Original fastq file FastQ_original

Output Trimming_HS indicating the number of nucleotides removed before the highlighted part Output_Trim

I blasted the sequence and it appears to be an ok sequence relevant to my dataset. In this case, there is a missing nucleotide, but there are probably many other ways why the primer would not be found. Is it worrisome? Should I just keep going even if several reads will be removed as this isn't an isolated situation and there are several similar cases among my fastq files?

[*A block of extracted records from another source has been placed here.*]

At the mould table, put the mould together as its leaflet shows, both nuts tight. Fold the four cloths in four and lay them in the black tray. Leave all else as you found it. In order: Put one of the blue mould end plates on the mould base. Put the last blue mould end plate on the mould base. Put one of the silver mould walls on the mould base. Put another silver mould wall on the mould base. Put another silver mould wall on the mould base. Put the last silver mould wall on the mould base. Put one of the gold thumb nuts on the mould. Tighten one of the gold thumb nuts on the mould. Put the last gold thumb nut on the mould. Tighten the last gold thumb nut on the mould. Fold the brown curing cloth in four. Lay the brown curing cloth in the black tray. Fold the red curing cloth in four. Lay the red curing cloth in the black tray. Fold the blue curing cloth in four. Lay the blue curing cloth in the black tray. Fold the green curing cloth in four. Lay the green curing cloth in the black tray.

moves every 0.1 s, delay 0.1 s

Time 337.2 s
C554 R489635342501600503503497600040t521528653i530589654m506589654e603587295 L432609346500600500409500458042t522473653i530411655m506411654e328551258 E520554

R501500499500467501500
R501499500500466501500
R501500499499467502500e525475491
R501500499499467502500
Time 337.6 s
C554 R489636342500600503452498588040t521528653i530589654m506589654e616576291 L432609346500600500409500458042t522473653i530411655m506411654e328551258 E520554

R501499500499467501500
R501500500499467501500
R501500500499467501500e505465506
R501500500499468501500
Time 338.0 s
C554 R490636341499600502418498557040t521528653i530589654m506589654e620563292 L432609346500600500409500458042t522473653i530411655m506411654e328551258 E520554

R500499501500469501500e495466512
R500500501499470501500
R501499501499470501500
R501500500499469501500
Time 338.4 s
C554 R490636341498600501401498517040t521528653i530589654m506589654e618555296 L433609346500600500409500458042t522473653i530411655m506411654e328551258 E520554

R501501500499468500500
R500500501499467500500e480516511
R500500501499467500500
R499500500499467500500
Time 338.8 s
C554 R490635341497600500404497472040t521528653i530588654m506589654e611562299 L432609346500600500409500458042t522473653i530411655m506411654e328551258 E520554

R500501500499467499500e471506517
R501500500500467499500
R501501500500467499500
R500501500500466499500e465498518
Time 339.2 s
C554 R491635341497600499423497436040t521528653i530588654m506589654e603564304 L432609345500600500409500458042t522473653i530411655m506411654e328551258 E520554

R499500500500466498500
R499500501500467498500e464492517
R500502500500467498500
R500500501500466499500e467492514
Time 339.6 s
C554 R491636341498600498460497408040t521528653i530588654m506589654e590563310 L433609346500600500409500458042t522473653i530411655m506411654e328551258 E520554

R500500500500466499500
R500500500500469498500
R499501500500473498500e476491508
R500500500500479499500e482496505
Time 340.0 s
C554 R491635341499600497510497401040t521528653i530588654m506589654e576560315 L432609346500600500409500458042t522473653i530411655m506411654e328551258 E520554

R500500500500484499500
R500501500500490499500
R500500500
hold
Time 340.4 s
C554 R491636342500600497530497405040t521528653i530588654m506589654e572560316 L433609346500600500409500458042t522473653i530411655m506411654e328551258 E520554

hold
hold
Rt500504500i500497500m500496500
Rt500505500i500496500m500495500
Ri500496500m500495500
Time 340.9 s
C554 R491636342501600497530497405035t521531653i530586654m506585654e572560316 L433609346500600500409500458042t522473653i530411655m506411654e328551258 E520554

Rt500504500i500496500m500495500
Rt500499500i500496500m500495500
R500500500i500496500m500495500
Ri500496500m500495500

Thank you so much in advance, Gaëlle

benjjneb commented 1 year ago

I blasted the sequence and it appears to be an ok sequence relevant to my dataset. In this case, there is a missing nucleotide, but there are probably many other ways why the primer would not be found. Is it worrisome? Should I just keep going even if several reads will be removed as this isn't an isolated situation and there are several similar cases among my fastq files?

Losing some reads because the primer is mis-sequenced is not a problem, assuming that the mis-sequencing is random across your reads.